A tokenizer and indexer An updated version of your HW1 ranker which uses your inverted index You have some flexibility in the choice of algorithms and file formats for this assignment. You will be asked to explain and justify your approach, but any reasonable approach will work.

Step One: Tokenizing
The first step of indexing is tokenizing documents from the collection. That is, given a raw document you need to produce a sequence of tokens. For the purposes of this assignment, a token is a contiguous sequence of characters which matches a regular expression (of your choice) – that is, any number of letters and numbers, possibly separated by single periods in the middle. For instance, bob and 376 and 98.6 and 192.160.0.1 are all tokens. 123,456 and aunt's are not tokens (each of these examples is two tokens — why?). All alphabetic characters should be converted to lowercase during tokenization, so bob and Bob and BOB are all tokenized into bob.

You should assign a unique integer ID to each term and document in the collection. For instance, you might want to use a token’s hash code as its ID. However you decide to assign IDs, you will need to be able to convert tokens into term IDs and covert doc IDs into document names in order to run queries. This will likely require you to store the maps from term to term_id and from document to doc_id in your inverted index. One way to think about the tokenization process is as a conversion from a document to a sequence of (term_id, doc_id, position) tuples which need to be stored in your inverted index.

For instance, given a document with doc_id 20:

The car was in the car wash. the tokenizer might produce the tuples:

(1, 20, 1), (2, 20, 2), (3, 20, 3), (4, 20, 4), (1, 20, 5), (2, 20, 6), (5, 20, 7) with the term ID map:

1: the 2: car 3: was 4: in 5: wash

Step Two: Indexing
The next step is to record each document’s tokens in an inverted index.

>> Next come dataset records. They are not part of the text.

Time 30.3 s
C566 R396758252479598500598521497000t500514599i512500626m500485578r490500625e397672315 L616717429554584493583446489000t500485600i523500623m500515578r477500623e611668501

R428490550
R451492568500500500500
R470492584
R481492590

The inverted list for a term must contain the following information:

The DF and CF (aka TTF) of the term. A list of IDs of the documents which contain the term, along with the TF of the term within that document and a list of positions within the document where the term occurs. (The first term in a document has position 1, the second term has position 2, etc.) You should also store the following information.

The total number of distinct terms (the vocabulary size) and the total number of tokens (total CF) in the document collection. The map between terms and their IDs, if required by your design. The map between document names and their IDs, if required by your design. Stemming and Stopping Experiment with the affects of stemming and stop word removal on query performance. To do so, create four separate indexes:

An index where tokens are indexed as-is An index where stop words are not indexed, and are removed from queries during query processing An index where tokens are stemmed before indexing, and stemmed in queries during query processing An index where tokens are stemmed and stop words are removed You should use this list of stop words, obtained from NLTK.

You may use any standard stemming library. For instance, the python stemming package and the Java Weka package contain stemmer implementations.

Step Three: Searching
Update your solution to HW1 to use your index instead of elasticsearch. Compare your results to those you obtained in HW1. Are they different? If so, why? You dont have to run all 5 models; one VSM, one LM, and BM25 will suffice.

Proximity Search
Add one retrieval model, with scoring based on proximity on query terms in the document. You can use the ideas presented in slides, or skipgrams minimum span, or other ngram matching ideas.